My poor Zann,
The Tongue turned out to be a jetty on the upriver side of the palace. It curved out gracefully from the riverside, creating calm water below it that was used for all sorts of things. Shapdar took me to a small wooden building at the end of the Tongue. It was just a guardroom sitting atop a staircase, with some signal flags in the windows.
“Go on up,” Shapdar said. “It’s your first day, so try not to fall in the river. I don’t think Del or Chath can swim.”
I thanked him for his help and climbed up into the guardpost. Two guards were watching me, a young woman and a boy, maybe sixteen. “Day,” I said. “I’m Ybel. I’m on your shifts for a few days.”
“New?” the woman said.
I nodded. “Just today.”
“Great,” the boy said. “We need new guards. Are you a good fighter?”
“Hopeless,” I told him. “Are you Chath?”
“He’s Chath and I’m Delega,” the woman said. “If you’re a hopeless fighter then what are you doing here? That is a sword on your belt, you know.”
“I know. I’ve seen swords before.”
She spat out the window. “It’s a good thing this job pays so well. Most bluepiss useless collection of people I’ve ever seen. Well, what are you good for, if you can’t fight?”
I shrugged. “I was a stevedore yesterday.”
“Like down on the docks? Lifting crates with those hooks?” Chath said.
“That was me. It wasn’t bad work but I think I might like this better. Do you like it?”
“Yes,” he said. “So far. I’ve only been here a few months. It’s… I was going to say it’s interesting, but it’s not. Most of the time it’s pretty boring. But when it’s not boring it’s interesting in really new ways.”
“Not much lifting crates, though,” Delega said. “Not that that’d help you. You’ve got to be able to fight to be a Rosolla Guard. If you can’t, well… I hope you don’t mind if I don’t bother to learn your name.”

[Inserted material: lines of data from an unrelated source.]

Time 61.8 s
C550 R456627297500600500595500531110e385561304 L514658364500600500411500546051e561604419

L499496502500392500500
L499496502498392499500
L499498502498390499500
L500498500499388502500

“You know my name,” Chath objected.
“I’ve seen you with your sword. You’ll be fine if you have the time to learn. You’re not hopeless.”

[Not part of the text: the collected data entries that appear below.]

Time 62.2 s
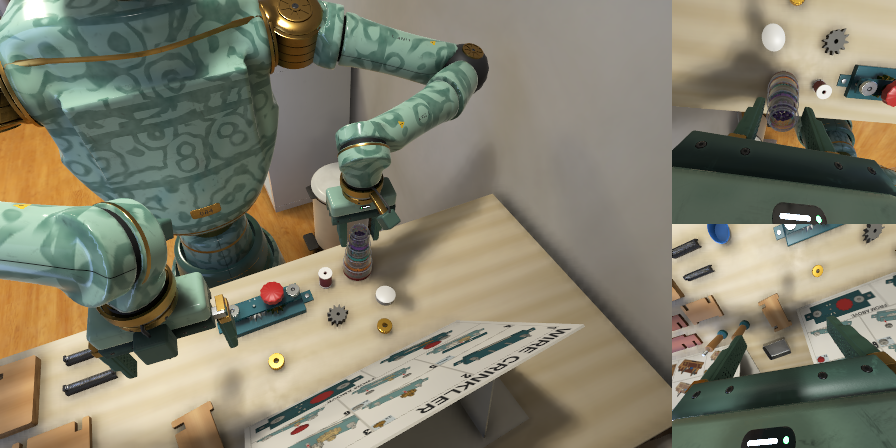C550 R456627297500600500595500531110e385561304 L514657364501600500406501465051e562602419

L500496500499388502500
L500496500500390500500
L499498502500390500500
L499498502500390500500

“What are we guarding way out here?” I asked.
“We are watching river traffic,” Delega said. “You ought to be able to handle that. Most of the boats going by are traders going to or from Crideon. You get to learn the look of them. Sometimes there are other kinds. All we care about, are any of them trying to land at the palace? If they do, we signal out this window, and a Rosolla down at that station at the marina deals with it. But it basically never happens. Sometimes the lords and ladies row around this little harbour. That’s about it.”
“This is a pretty easy guardpost,” Chath said. “Gets cold in the winter, though.”
“Is there a map of the palace?” I asked. “I need to learn my way around.”
“No map, new man. Learn it the way we did,” Delega said.
“Do you know why, though?” Chath said. “It’s my favourite thing about this place! It’s so highpiss. Look, the big long building there, the Comet Halls?”
“The one sort of curving down the left side of the hill?”
“Yes. See that green tower next to it, with the red pennon?”
“I see it.”
“The tower’s connected to the Comet Halls in two places. Two skybridges crossing the gap, one above the other?”
“Yes.”
“If you actually go there, and cross from one side to the other, on the lower skybridge, you can look down and see the upper skybridge. And if you cross on the upper one, you can look up and see the lower one. There’s no map because you can’t map it. There’s all kinds of stuff like that that makes no sense.”
“There sure is,” Delega said. “Who enlisted you, anyway, Y-thing?”
“Captain Candur.”
She shook her head. “I thought he was going to be great when they brought him in to be captain. But we need a lot of changes and he’s not making them. Enlisting guards who can’t fight.”
“Maybe you should be in charge,” I said.
She gave me a look. I think she thought I was making fun of her.